To manage his pasture more efficiently, Mr. Z has asked you to conduct a survey of the pasture. The pasture can be represented as an N * M grid. Each cell in the grid contains a non-negative integer, where 0 represents a road passing through the pasture, and integers from 1 to 255 represent the amount of grass planted in that cell—the larger the number, the more grass is present.
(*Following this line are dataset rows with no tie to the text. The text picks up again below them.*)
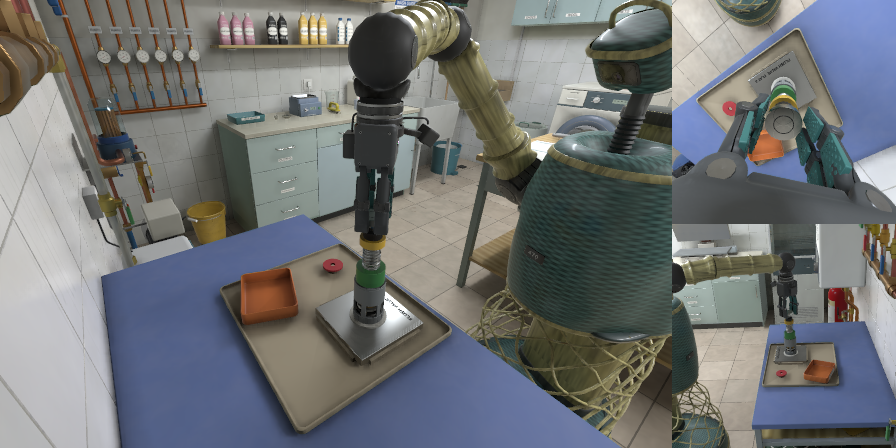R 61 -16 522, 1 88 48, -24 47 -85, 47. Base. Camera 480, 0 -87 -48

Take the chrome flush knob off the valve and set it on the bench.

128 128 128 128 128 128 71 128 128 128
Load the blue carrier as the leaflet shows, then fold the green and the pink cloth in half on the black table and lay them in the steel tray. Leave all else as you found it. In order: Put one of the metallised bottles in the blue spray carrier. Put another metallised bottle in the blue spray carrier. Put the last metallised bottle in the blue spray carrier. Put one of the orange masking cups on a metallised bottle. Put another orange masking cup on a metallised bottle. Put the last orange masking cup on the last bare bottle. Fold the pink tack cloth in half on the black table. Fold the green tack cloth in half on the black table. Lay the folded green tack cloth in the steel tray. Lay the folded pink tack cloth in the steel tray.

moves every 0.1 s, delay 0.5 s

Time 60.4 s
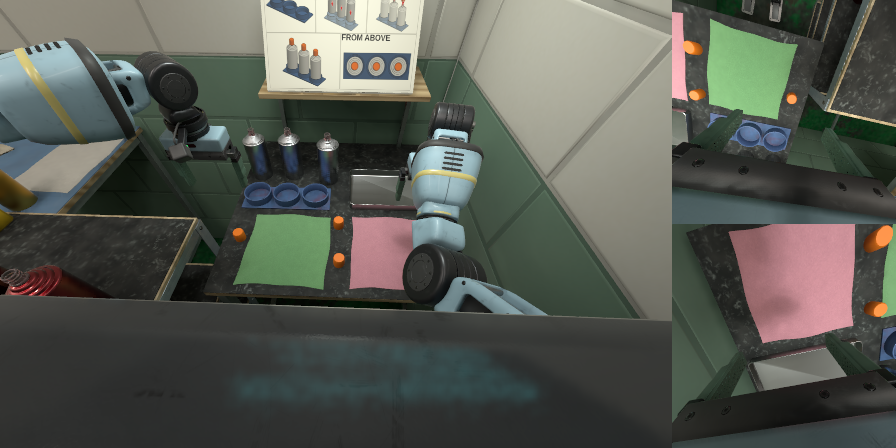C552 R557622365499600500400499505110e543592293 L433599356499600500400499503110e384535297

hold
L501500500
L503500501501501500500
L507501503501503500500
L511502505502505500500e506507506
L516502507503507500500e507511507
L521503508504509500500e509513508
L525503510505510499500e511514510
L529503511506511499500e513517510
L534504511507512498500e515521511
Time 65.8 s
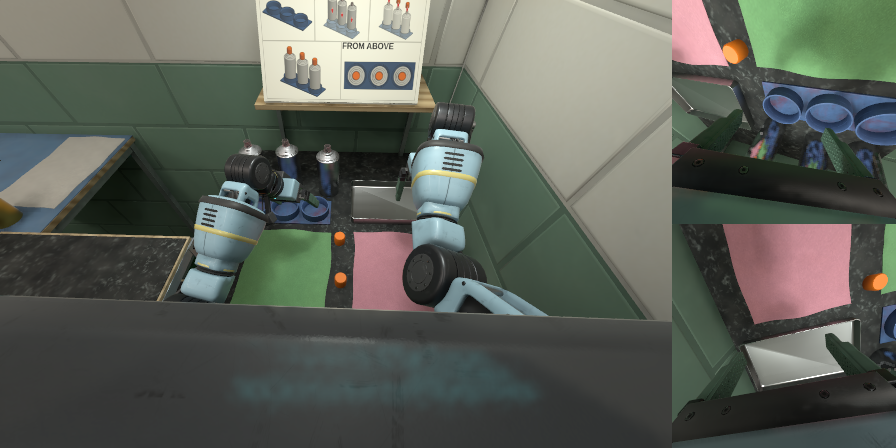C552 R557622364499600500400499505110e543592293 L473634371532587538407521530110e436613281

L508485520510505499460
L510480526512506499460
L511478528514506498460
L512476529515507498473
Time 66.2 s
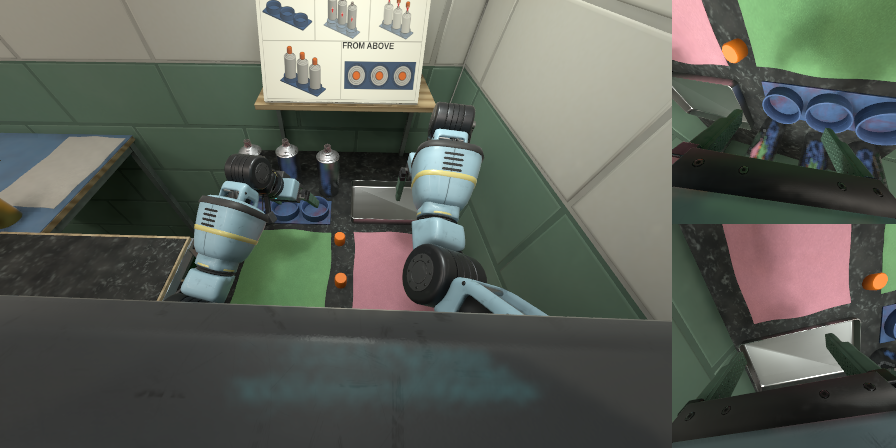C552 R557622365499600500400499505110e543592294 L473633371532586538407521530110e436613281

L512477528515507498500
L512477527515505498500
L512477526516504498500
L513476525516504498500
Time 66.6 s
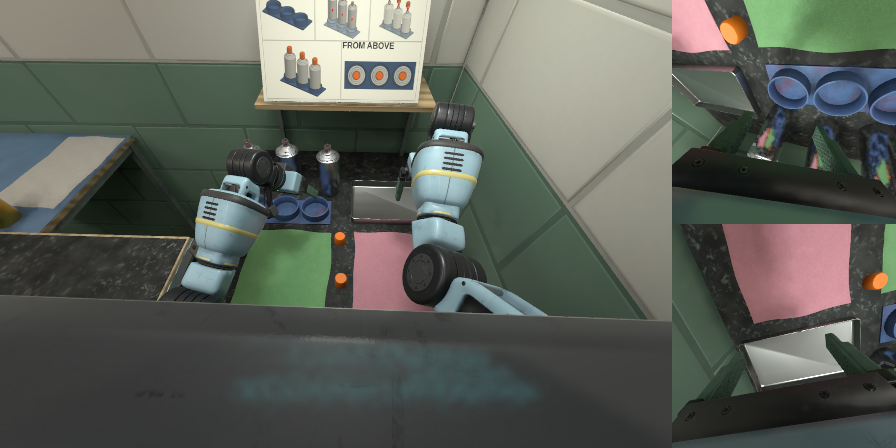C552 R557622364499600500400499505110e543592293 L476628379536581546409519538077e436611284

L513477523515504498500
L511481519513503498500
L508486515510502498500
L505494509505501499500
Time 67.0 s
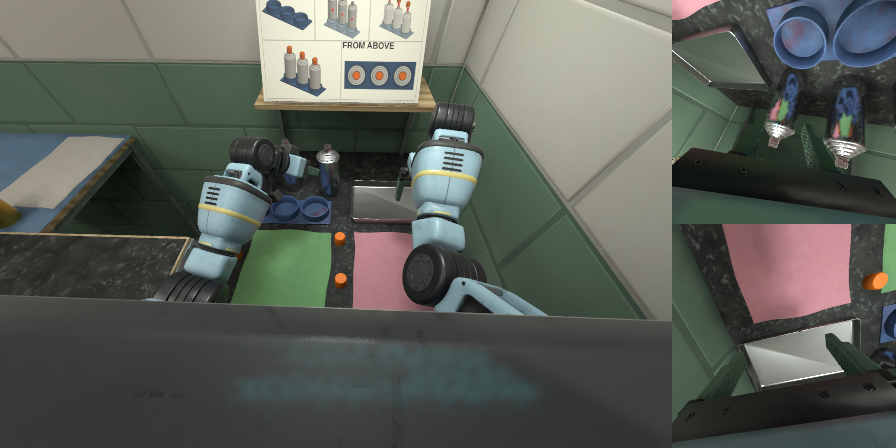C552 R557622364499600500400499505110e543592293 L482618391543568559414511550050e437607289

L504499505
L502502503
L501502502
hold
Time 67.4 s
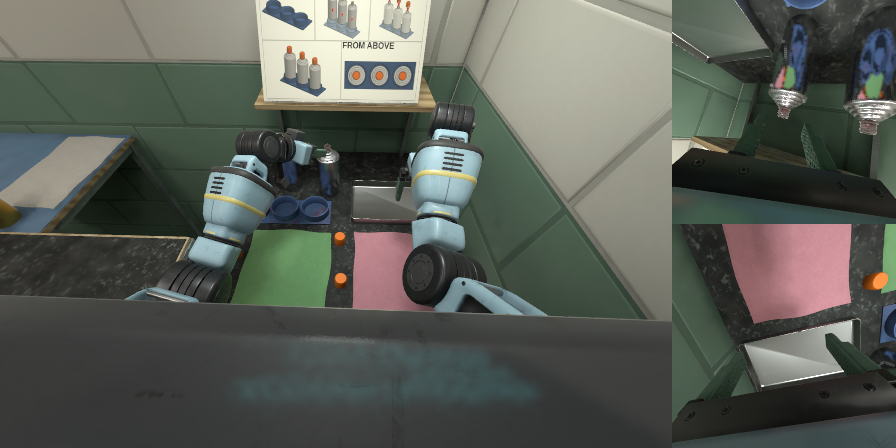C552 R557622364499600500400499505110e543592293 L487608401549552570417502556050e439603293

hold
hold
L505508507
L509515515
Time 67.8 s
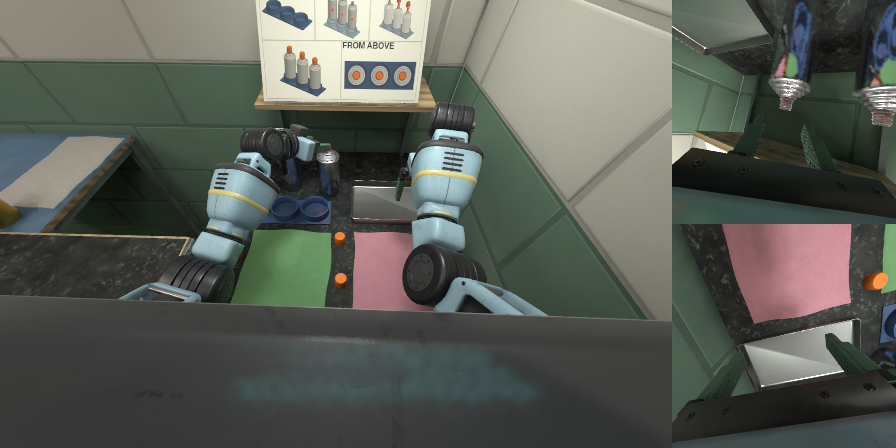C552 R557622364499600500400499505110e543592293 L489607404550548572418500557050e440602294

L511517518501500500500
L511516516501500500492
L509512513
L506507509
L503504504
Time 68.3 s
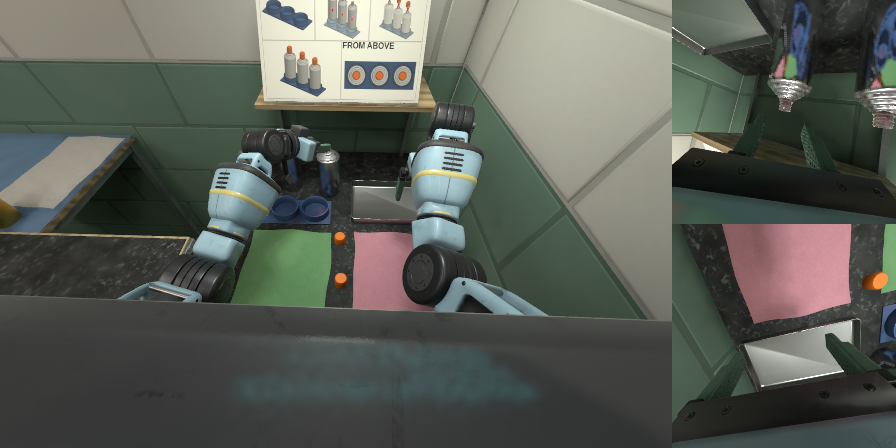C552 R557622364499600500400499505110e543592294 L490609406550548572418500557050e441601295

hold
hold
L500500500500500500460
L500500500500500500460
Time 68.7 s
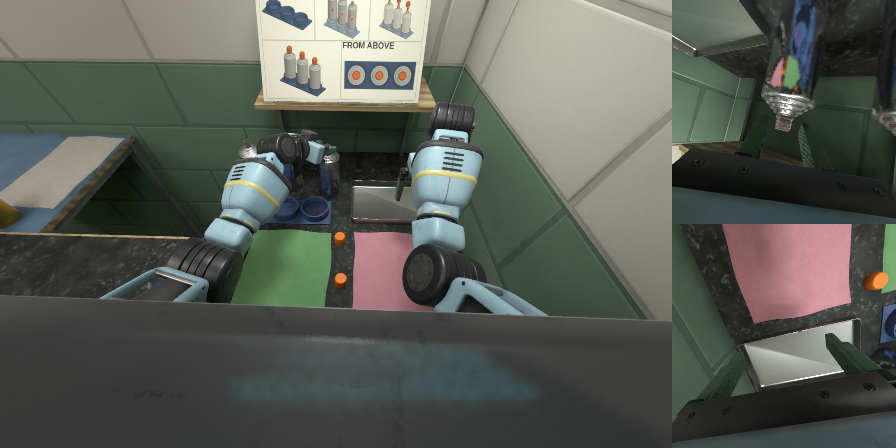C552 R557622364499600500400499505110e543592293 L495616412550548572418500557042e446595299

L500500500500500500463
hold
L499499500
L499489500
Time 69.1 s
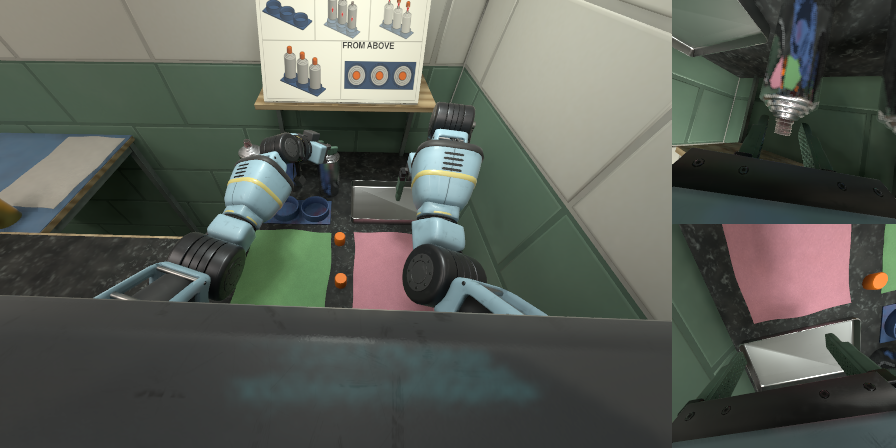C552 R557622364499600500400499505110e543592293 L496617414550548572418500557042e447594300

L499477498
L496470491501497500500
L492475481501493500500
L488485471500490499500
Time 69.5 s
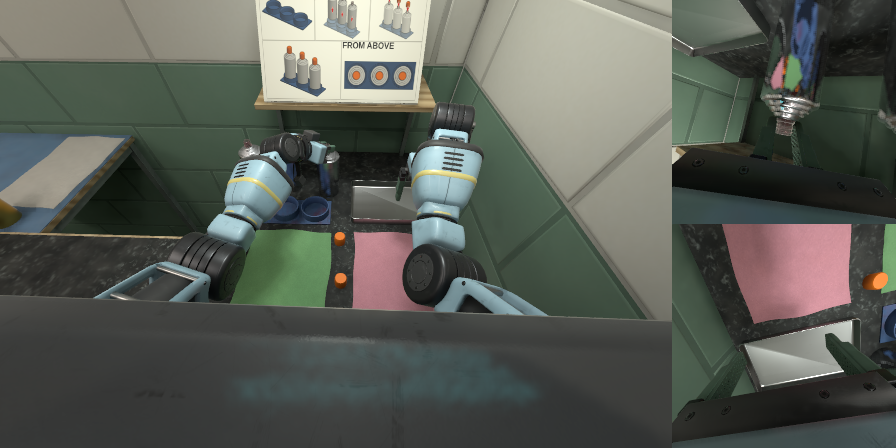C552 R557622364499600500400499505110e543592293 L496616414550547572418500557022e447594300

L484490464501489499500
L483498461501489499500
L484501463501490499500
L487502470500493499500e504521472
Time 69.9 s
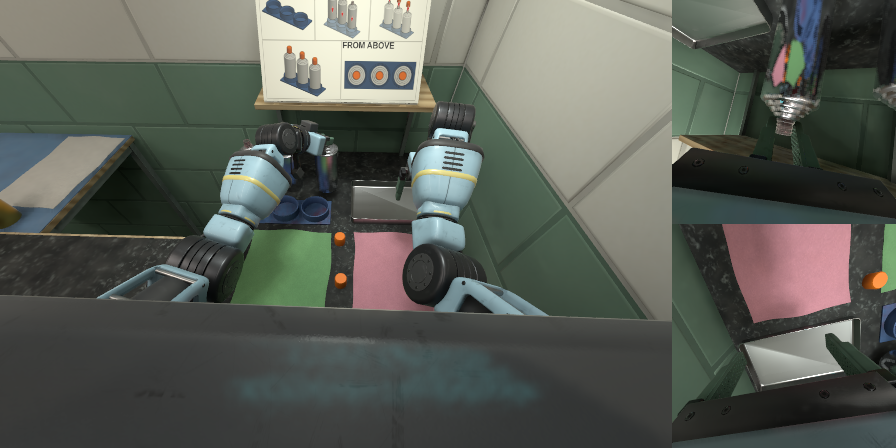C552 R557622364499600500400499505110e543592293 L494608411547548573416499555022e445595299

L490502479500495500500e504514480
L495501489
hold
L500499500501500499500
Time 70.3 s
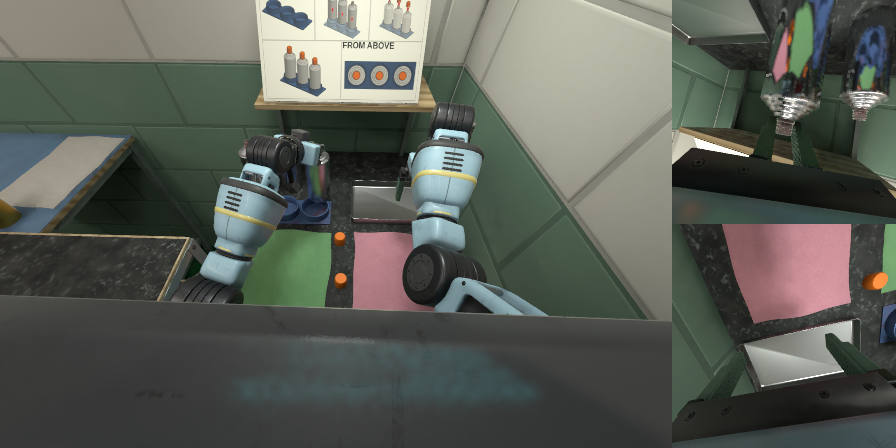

A grassy cell can connect with other grassy cells in the “up, down, left, right” directions to form a large “grassland.” The sum of the integers in all the cells within a grassland represents the total grass reserves of that grassland.
For example:
0 1 0 0
0 0 0 7
8 3 0 9
The diagram above is a 3x4 pasture example, divided into three grasslands, with reserves of 1, 11, and 16, respectively. The largest grassland has a total grass reserve of 16.
Sample Inputs/Outputs
| Sample Input(s) | Sample Output(s) |
|---|---|
| EOF input. Each test case starts with a line containing two integers, N and M (1 ≤ N, M ≤ 100), separated by a space. The following N lines each contain M integers ranging from 0 to 255, representing the N x M grid. Each integer is separated by a space within the same line. | For each test case, output two lines. The first line should be the number of pastures, and the second line should be the maximum amount of grass stored in any pasture. |
| 3 4 0 1 0 0 0 0 0 7 8 3 0 9 | 3 16 |
Thought Process
Use BFS to identify each region and record the points that have already been visited. If a point has already been visited, it should not be set as a new BFS starting point. BFS can return a number, representing the total amount of grass in the current pasture, which is given when there are no more starting points to process.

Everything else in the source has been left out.